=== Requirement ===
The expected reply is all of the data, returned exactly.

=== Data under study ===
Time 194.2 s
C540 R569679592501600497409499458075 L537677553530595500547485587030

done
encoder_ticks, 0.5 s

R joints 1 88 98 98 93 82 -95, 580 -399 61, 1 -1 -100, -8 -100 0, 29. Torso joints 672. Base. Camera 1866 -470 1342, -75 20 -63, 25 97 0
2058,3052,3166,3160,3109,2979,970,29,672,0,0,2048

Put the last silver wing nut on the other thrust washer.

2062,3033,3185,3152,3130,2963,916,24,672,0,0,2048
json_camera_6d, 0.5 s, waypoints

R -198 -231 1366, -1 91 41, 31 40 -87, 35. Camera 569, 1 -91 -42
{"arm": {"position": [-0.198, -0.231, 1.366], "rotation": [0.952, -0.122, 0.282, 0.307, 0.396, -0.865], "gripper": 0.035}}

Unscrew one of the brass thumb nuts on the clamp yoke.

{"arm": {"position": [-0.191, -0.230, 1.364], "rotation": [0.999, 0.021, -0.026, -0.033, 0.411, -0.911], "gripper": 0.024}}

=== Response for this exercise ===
Time 194.2 s
C540 R569679592501600497409499458075 L537677553530595500547485587030

done
encoder_ticks, 0.5 s

R joints 1 88 98 98 93 82 -95, 580 -399 61, 1 -1 -100, -8 -100 0, 29. Torso joints 672. Base. Camera 1866 -470 1342, -75 20 -63, 25 97 0
2058,3052,3166,3160,3109,2979,970,29,672,0,0,2048

Put the last silver wing nut on the other thrust washer.

2062,3033,3185,3152,3130,2963,916,24,672,0,0,2048
json_camera_6d, 0.5 s, waypoints

R -198 -231 1366, -1 91 41, 31 40 -87, 35. Camera 569, 1 -91 -42
{"arm": {"position": [-0.198, -0.231, 1.366], "rotation": [0.952, -0.122, 0.282, 0.307, 0.396, -0.865], "gripper": 0.035}}

Unscrew one of the brass thumb nuts on the clamp yoke.

{"arm": {"position": [-0.191, -0.230, 1.364], "rotation": [0.999, 0.021, -0.026, -0.033, 0.411, -0.911], "gripper": 0.024}}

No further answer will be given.